I turn both cards over in my fingers, feeling what they represent. “Hongjoong—”
“You should really just move in,” he adds, like it’s the most reasonable suggestion in the world. “At least for the duration of the contract. It would make things easier, you wouldn’t have to drive across the city every time I call, and I wouldn’t have to wait forty minutes for you to show up.”
“I have a son,” I remind him.
Hongjoong shrugs. “I have an extra bedroom. Your son would be welcome too.”
I consider it for exactly half a second.
The image forms in my mind, Sungyoon sitting at Hongjoong’s dining table doing homework while Hongjoong pours himself coffee in the kitchen, Alto and Rennard weaving between their legs.
Sungyoon looking up from his textbook with that face, those features, that dimple pressing into his left cheek as he smirks at something, and Hongjoong standing three feet away with the exact same dimple in the exact same cheek, looking back at him.
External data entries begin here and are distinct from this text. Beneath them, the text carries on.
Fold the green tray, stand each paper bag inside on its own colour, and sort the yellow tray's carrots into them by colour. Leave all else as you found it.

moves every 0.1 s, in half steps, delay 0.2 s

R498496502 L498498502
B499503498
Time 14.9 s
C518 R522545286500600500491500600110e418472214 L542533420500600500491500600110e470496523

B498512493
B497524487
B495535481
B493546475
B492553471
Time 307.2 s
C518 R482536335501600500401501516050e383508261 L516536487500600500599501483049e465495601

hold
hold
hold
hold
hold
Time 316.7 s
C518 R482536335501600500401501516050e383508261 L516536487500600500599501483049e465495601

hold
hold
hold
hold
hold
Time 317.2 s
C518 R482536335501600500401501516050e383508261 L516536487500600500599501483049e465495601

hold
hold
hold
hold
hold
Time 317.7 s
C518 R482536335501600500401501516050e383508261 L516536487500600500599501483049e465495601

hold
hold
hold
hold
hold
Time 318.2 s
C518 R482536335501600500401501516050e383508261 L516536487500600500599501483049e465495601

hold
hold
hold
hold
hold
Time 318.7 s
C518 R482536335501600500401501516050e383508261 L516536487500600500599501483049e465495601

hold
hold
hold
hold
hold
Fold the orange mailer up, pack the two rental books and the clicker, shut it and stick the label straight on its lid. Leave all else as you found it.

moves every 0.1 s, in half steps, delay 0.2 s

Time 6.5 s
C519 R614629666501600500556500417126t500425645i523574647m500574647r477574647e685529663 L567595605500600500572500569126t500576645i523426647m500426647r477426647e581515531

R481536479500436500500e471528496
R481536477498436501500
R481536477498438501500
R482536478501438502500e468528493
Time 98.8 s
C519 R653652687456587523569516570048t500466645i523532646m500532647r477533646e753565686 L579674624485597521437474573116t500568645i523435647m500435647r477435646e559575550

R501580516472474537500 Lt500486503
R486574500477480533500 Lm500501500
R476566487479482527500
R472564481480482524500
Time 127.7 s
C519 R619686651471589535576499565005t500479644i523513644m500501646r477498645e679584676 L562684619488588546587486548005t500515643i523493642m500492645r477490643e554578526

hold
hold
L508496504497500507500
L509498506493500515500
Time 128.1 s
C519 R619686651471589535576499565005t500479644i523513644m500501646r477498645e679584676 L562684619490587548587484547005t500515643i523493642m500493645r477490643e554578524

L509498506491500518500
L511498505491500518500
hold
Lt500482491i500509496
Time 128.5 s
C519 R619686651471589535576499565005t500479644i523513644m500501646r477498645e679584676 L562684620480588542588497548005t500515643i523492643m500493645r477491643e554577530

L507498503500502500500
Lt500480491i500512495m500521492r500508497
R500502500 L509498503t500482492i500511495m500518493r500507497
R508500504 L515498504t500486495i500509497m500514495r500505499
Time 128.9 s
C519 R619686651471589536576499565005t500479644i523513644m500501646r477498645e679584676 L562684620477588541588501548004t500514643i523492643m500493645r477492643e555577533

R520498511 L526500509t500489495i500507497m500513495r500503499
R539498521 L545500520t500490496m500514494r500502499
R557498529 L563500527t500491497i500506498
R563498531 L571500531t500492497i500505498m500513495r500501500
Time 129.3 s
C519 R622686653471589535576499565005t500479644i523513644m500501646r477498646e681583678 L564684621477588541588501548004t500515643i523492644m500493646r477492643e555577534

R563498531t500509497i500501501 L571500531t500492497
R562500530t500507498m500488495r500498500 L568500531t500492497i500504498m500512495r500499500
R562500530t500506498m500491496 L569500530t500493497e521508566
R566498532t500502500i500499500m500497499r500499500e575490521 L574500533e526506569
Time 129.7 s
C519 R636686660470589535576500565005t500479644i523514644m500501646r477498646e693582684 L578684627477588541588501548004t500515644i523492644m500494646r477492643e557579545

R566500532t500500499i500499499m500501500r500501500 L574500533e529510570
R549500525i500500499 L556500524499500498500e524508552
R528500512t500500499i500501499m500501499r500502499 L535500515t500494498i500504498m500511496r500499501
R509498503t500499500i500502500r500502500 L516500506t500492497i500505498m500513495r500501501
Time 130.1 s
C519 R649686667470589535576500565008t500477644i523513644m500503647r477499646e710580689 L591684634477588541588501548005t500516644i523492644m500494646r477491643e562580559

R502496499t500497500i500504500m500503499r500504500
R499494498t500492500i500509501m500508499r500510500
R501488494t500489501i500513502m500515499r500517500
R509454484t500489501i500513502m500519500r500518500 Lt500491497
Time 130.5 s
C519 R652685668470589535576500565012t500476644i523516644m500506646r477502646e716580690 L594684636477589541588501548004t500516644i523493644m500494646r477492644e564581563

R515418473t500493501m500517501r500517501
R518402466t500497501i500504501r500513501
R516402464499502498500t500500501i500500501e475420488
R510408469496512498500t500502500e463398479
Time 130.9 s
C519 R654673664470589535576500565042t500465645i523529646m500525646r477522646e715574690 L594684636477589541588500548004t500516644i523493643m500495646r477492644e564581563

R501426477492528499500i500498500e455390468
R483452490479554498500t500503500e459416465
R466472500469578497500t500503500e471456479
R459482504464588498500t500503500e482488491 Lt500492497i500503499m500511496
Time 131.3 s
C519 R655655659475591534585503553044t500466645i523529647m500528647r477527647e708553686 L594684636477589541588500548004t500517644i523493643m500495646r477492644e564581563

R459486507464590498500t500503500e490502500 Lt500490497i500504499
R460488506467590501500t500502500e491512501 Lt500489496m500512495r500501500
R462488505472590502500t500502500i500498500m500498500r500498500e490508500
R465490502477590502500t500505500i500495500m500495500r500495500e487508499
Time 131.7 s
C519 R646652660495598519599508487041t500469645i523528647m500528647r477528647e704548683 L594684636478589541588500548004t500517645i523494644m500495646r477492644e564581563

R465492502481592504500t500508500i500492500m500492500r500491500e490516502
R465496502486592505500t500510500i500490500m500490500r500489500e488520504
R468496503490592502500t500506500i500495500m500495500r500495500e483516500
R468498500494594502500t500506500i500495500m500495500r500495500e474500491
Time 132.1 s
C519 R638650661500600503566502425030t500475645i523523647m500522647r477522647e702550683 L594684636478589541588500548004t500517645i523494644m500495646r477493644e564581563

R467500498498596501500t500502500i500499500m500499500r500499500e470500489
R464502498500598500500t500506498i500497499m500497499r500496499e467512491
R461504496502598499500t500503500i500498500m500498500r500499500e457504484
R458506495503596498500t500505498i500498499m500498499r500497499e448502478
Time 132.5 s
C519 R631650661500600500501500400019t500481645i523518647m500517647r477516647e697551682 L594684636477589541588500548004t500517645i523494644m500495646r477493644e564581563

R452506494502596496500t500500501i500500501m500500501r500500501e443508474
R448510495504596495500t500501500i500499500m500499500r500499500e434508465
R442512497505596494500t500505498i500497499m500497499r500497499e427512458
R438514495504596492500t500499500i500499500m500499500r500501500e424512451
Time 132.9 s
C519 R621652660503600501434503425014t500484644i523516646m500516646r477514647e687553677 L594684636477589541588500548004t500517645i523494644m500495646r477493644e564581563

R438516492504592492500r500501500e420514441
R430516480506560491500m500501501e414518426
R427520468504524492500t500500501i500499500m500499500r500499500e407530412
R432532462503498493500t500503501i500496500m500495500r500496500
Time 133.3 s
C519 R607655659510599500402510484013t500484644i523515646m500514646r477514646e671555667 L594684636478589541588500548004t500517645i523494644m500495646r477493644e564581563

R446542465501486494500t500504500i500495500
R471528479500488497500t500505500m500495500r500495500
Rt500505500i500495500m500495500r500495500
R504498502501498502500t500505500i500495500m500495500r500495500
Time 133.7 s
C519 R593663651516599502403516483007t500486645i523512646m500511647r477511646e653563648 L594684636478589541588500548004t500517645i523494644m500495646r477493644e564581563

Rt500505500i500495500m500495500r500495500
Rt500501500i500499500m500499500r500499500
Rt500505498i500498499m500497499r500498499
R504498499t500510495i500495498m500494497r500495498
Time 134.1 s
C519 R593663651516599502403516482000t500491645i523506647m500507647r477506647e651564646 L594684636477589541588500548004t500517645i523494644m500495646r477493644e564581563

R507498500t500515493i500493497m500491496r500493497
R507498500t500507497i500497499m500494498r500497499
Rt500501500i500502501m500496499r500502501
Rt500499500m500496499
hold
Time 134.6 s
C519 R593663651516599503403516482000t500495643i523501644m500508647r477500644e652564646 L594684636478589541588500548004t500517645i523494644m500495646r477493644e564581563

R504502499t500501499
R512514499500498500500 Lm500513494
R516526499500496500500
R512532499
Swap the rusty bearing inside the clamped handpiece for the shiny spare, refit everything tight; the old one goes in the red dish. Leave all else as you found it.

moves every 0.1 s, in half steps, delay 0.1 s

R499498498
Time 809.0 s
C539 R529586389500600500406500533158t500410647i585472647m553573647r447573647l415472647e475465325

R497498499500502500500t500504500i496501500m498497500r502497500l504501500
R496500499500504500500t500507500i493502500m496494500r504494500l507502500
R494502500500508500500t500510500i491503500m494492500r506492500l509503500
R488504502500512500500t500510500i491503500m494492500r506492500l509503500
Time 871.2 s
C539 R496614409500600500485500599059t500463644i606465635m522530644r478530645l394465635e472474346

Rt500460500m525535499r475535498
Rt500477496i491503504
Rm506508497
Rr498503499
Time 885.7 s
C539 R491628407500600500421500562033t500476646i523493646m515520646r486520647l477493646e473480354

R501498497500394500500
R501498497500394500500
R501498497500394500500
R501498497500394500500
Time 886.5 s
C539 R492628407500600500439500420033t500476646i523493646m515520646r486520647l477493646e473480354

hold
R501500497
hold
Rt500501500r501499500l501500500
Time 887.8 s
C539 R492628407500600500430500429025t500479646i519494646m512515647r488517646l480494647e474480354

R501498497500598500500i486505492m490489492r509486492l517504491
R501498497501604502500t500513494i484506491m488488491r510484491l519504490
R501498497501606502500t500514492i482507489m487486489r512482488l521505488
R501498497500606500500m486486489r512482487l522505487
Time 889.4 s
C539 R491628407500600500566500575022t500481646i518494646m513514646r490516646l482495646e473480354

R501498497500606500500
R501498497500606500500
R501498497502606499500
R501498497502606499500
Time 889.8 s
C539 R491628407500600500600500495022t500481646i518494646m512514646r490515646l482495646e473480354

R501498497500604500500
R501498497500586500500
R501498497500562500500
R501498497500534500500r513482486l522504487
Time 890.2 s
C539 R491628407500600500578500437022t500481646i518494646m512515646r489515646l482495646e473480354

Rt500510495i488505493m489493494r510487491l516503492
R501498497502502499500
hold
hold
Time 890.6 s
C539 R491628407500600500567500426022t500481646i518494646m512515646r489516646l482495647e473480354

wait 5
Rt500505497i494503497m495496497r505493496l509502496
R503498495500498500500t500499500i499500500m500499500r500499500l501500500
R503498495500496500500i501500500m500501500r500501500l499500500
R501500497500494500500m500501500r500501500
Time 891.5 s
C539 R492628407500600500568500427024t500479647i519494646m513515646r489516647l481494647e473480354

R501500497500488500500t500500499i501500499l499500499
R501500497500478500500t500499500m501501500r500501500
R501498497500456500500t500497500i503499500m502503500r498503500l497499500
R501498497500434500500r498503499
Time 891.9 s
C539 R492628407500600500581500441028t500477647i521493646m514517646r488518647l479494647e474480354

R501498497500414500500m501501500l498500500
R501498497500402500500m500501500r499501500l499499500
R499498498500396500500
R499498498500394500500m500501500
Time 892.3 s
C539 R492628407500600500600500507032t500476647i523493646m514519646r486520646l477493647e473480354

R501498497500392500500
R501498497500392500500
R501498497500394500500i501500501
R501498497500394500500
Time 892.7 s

The thought sends ice through my veins.
“It’s not practical,” I say, and I wave the suggestion off with what I hope reads as casual dismissal rather than barely controlled panic.
Hongjoong takes it in stride, shrugging again like it was just an idea, no big deal. “Offer stands,” he says.
Then he leans down and kisses me hard against the side of my car, one hand braced on the roof above my head, the other cupping my jaw and tilting my face up to meet his.
He kisses me deep and slow, his tongue sliding against mine with a tantalizing stroke that makes my knees soften, and I grab the front of his jacket with both hands to keep myself upright, the credit card and keycard digging into my palm where they’re trapped between my fingers and the fabric.
He takes his time with it, kissing me until I’m breathing hard and my lips are swollen and tingling, until my body is stirring again despite the fact that I’m so thoroughly fucked out I shouldn’t be capable of arousal for at least twelve hours.
Hongjoong pulls back, his thumb tracing my lower lip, his eyes dark and half-lidded as he looks down at me. “I’ll call you soon,” he says.
Then he turns and walks away, hands in his pockets, his footsteps echoing through the parking garage as he heads for the elevator. I stand there against the side of my car and watch him go, the keycard and credit card still clutched in my hand, my lips still warm from his mouth.
It doesn’t feel like just a job anymore. I’m not sure it ever was.